The Power of Individuals

In affirming the power of social influence, we must not overlook the power of individuals. Social control (the power of the situation) and personal control (the power of the individual) interact. People aren’t billiard balls. When feeling coerced, we may react by doing the opposite of what is expected, thereby reasserting our sense of freedom (Brehm & Brehm, 1981).

Committed individuals can sway the majority and make social history. Were this not so, communism would have remained an obscure theory, Christianity would be a small Middle Eastern sect, and Rosa Parks’ refusal to sit at the back of the bus would not have ignited the U.S. civil rights movement. Technological history, too, is often made by innovative minorities who overcome the majority’s resistance to change. To many, the railroad was a nonsensical idea; some farmers even feared that train noise would prevent hens from laying eggs. People derided Robert Fulton’s steamboat as “Fulton’s Folly.” As Fulton later said, “Never did a single encouraging remark, a bright hope, a warm wish, cross my path.” Much the same reaction greeted the printing press, the telegraph, the incandescent lamp, and the typewriter (Cantril & Bumstead, 1960).

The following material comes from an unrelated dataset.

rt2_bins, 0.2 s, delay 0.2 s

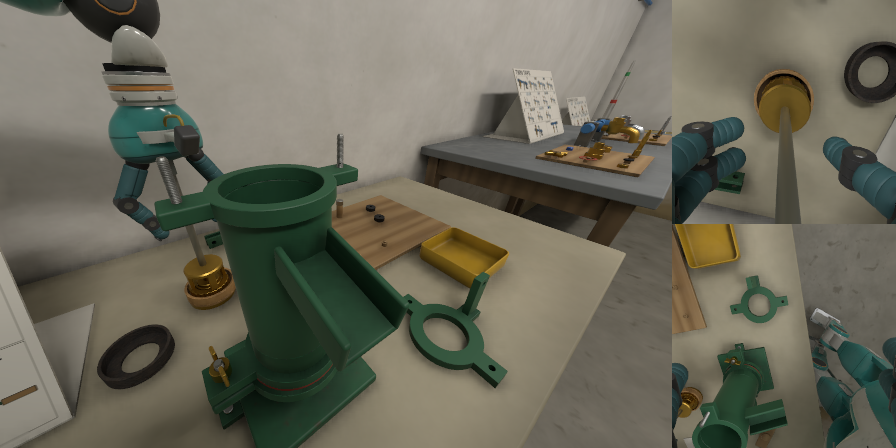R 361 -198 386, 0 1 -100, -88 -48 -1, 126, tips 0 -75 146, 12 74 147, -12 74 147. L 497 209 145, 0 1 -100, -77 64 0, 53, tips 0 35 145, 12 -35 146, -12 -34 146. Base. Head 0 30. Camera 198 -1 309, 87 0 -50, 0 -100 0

Gandhi As the life of Hindu nationalist and spiritual leader Mahatma Gandhi powerfully testifies, a consistent and persistent minority voice can sometimes sway the majority. Gandhi’s nonviolent appeals and fasts were instrumental in winning India’s independence from Britain in 1947.

The power of one or two individuals to sway majorities is minority influence (Mosco-vici, 1985). In studies of groups in which one or two individuals consistently express a controversial attitude or an unusual perceptual judgment, one finding repeatedly stands out: When you are the minority, you are far more likely to sway the majority if you hold firmly to your position and don’t waffle. This tactic won’t make you popular, but it may make you influential, especially if your self-confidence stimulates others to consider why you react as you do. Even when a minority’s influence is not yet visible, people may privately develop sympathy for the minority position and rethink their views (Wood et al., 1994).

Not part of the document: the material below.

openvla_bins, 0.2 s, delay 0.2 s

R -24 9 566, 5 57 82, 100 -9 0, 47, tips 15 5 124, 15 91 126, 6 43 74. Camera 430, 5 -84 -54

The bottom line: The powers of social influence are enormous, but so are the powers of the committed individual. For classical music, Mozart mattered. For drama, Shakespeare mattered. For world history, Hitler and Mao—and Gandhi and Mandela—mattered. Social forces matter. But individuals matter, too.

537

RETRIEVAL PRACTICE

  • What is social facilitation, and why is it more likely to occur with a well-learned task?

This improved performance in the presence of others is most likely to occur with a well-learned task, because the added arousal caused by an audience tends to strengthen the most likely response. This also predicts poorer performance on a difficult task in others’ presence.

  • People tend to exert less effort when working with a group than they would alone, which is called ______________ ______________.

social loafing

  • You are organizing a meeting of fiercely competitive political candidates. To add to the fun, friends have suggested handing out masks of the candidates’ faces for supporters to wear. What phenomenon might these masks engage?

The anonymity provided by the masks, combined with the arousal of the contentious setting, might create deindividuation (lessened self-awareness and self-restraint).

  • When like-minded groups discuss a topic, and the result is the strengthening of the prevailing opinion, this is called ______________ ______________.

group polarization

  • When a group’s desire for harmony overrides its realistic analysis of other options, __________ has occurred.